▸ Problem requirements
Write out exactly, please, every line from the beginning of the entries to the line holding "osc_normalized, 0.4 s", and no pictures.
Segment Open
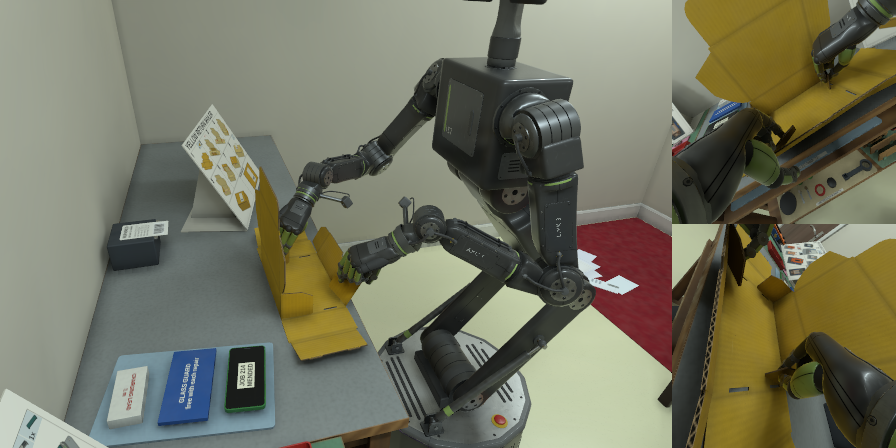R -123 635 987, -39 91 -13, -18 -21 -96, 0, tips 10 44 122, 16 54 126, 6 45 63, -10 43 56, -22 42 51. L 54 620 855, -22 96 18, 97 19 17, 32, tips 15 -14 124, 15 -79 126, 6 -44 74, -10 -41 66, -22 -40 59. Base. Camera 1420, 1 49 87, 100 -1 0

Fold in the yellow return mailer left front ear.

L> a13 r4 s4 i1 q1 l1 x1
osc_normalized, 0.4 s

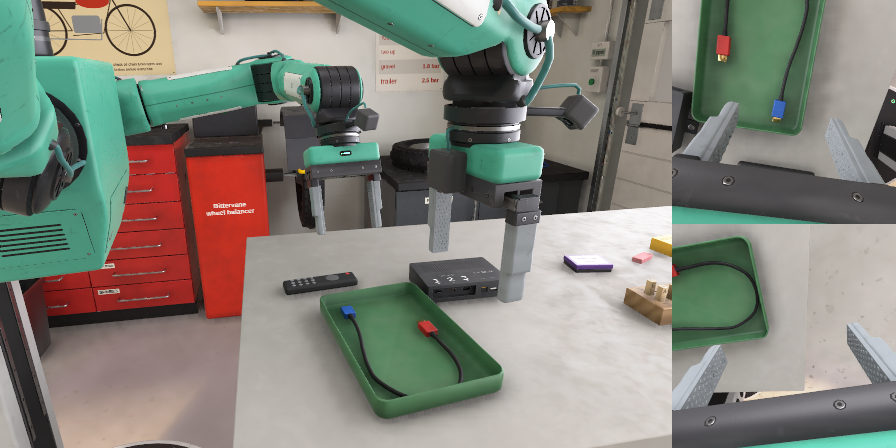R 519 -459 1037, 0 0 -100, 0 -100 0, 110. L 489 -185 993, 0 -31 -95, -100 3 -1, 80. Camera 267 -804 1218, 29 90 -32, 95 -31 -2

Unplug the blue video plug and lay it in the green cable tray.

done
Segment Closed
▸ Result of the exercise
R -123 635 987, -39 91 -13, -18 -21 -96, 0, tips 10 44 122, 16 54 126, 6 45 63, -10 43 56, -22 42 51. L 54 620 855, -22 96 18, 97 19 17, 32, tips 15 -14 124, 15 -79 126, 6 -44 74, -10 -41 66, -22 -40 59. Base. Camera 1420, 1 49 87, 100 -1 0

Fold in the yellow return mailer left front ear.

L> a13 r4 s4 i1 q1 l1 x1
osc_normalized, 0.4 s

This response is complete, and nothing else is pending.